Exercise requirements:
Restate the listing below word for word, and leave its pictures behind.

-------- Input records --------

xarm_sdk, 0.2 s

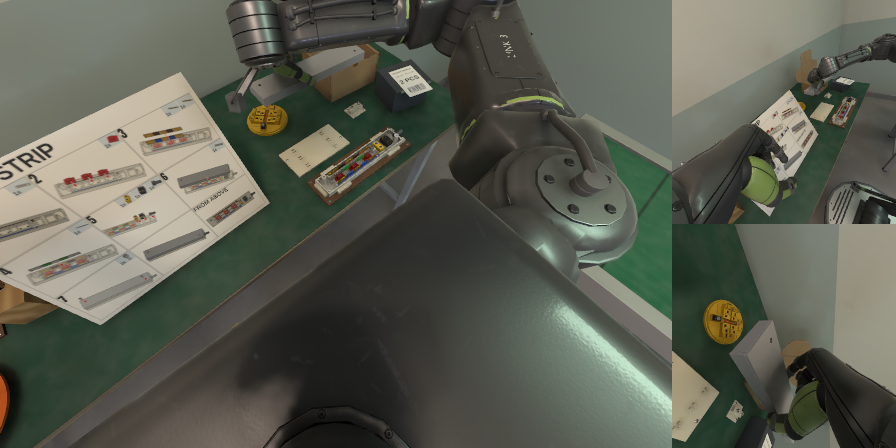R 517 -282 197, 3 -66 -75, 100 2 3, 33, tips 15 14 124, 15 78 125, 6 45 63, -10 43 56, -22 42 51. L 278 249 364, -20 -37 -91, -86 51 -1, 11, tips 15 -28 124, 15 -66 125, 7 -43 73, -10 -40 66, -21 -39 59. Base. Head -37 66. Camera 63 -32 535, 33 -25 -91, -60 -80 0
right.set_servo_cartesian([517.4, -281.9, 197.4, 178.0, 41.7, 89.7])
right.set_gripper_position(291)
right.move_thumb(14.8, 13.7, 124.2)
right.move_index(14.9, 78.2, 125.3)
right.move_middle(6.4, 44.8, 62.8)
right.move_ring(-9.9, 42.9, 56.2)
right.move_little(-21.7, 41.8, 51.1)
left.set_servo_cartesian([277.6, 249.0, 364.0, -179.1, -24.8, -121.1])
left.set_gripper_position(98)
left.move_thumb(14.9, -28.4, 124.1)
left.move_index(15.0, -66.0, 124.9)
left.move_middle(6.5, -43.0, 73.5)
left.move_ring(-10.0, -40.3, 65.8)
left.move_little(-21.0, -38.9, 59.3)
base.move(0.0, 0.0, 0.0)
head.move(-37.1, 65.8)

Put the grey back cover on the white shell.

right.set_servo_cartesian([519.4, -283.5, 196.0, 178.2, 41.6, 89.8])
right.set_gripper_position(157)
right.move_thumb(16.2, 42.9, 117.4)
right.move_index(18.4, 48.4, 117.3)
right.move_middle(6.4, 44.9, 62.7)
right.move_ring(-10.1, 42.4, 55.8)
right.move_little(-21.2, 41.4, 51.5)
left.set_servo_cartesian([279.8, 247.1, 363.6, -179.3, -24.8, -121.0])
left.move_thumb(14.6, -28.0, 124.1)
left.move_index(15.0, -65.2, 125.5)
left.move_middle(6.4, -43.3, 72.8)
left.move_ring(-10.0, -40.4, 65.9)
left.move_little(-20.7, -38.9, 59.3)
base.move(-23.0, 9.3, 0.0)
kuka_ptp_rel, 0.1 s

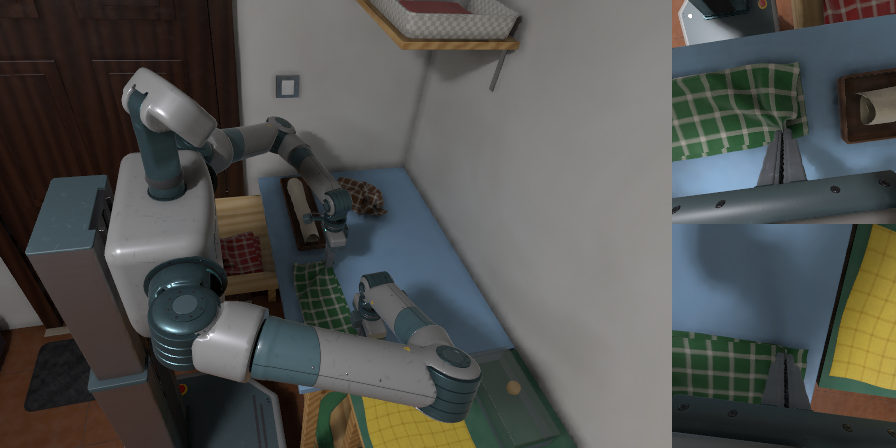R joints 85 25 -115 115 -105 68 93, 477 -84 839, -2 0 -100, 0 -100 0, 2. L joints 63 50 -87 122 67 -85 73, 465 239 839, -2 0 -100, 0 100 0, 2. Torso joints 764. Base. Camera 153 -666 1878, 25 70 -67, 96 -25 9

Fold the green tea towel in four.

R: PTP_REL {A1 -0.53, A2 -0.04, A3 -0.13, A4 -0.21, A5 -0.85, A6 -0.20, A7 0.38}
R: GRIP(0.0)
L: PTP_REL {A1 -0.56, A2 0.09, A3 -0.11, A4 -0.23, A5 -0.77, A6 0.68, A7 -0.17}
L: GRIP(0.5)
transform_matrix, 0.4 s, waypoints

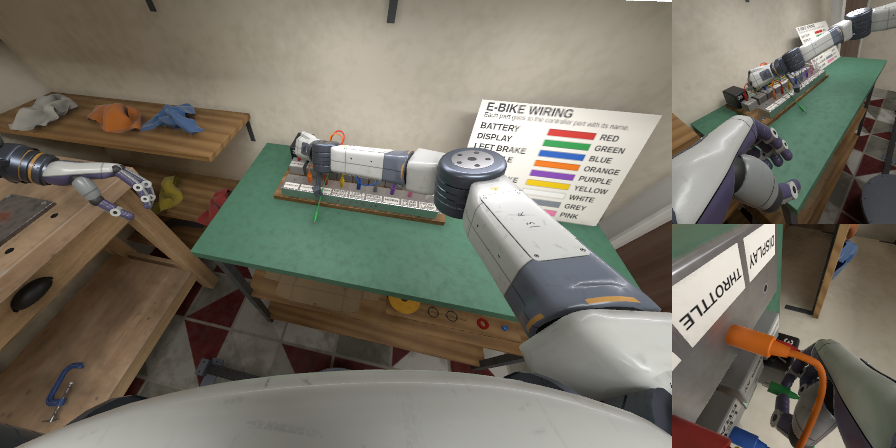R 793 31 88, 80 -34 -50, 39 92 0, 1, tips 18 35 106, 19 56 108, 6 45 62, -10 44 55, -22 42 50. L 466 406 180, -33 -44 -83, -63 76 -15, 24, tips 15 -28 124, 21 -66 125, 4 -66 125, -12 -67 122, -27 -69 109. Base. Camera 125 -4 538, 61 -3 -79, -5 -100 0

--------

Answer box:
xarm_sdk, 0.2 s

R 517 -282 197, 3 -66 -75, 100 2 3, 33, tips 15 14 124, 15 78 125, 6 45 63, -10 43 56, -22 42 51. L 278 249 364, -20 -37 -91, -86 51 -1, 11, tips 15 -28 124, 15 -66 125, 7 -43 73, -10 -40 66, -21 -39 59. Base. Head -37 66. Camera 63 -32 535, 33 -25 -91, -60 -80 0
right.set_servo_cartesian([517.4, -281.9, 197.4, 178.0, 41.7, 89.7])
right.set_gripper_position(291)
right.move_thumb(14.8, 13.7, 124.2)
right.move_index(14.9, 78.2, 125.3)
right.move_middle(6.4, 44.8, 62.8)
right.move_ring(-9.9, 42.9, 56.2)
right.move_little(-21.7, 41.8, 51.1)
left.set_servo_cartesian([277.6, 249.0, 364.0, -179.1, -24.8, -121.1])
left.set_gripper_position(98)
left.move_thumb(14.9, -28.4, 124.1)
left.move_index(15.0, -66.0, 124.9)
left.move_middle(6.5, -43.0, 73.5)
left.move_ring(-10.0, -40.3, 65.8)
left.move_little(-21.0, -38.9, 59.3)
base.move(0.0, 0.0, 0.0)
head.move(-37.1, 65.8)

Put the grey back cover on the white shell.

right.set_servo_cartesian([519.4, -283.5, 196.0, 178.2, 41.6, 89.8])
right.set_gripper_position(157)
right.move_thumb(16.2, 42.9, 117.4)
right.move_index(18.4, 48.4, 117.3)
right.move_middle(6.4, 44.9, 62.7)
right.move_ring(-10.1, 42.4, 55.8)
right.move_little(-21.2, 41.4, 51.5)
left.set_servo_cartesian([279.8, 247.1, 363.6, -179.3, -24.8, -121.0])
left.move_thumb(14.6, -28.0, 124.1)
left.move_index(15.0, -65.2, 125.5)
left.move_middle(6.4, -43.3, 72.8)
left.move_ring(-10.0, -40.4, 65.9)
left.move_little(-20.7, -38.9, 59.3)
base.move(-23.0, 9.3, 0.0)
kuka_ptp_rel, 0.1 s

R joints 85 25 -115 115 -105 68 93, 477 -84 839, -2 0 -100, 0 -100 0, 2. L joints 63 50 -87 122 67 -85 73, 465 239 839, -2 0 -100, 0 100 0, 2. Torso joints 764. Base. Camera 153 -666 1878, 25 70 -67, 96 -25 9

Fold the green tea towel in four.

R: PTP_REL {A1 -0.53, A2 -0.04, A3 -0.13, A4 -0.21, A5 -0.85, A6 -0.20, A7 0.38}
R: GRIP(0.0)
L: PTP_REL {A1 -0.56, A2 0.09, A3 -0.11, A4 -0.23, A5 -0.77, A6 0.68, A7 -0.17}
L: GRIP(0.5)
transform_matrix, 0.4 s, waypoints

R 793 31 88, 80 -34 -50, 39 92 0, 1, tips 18 35 106, 19 56 108, 6 45 62, -10 44 55, -22 42 50. L 466 406 180, -33 -44 -83, -63 76 -15, 24, tips 15 -28 124, 21 -66 125, 4 -66 125, -12 -67 122, -27 -69 109. Base. Camera 125 -4 538, 61 -3 -79, -5 -100 0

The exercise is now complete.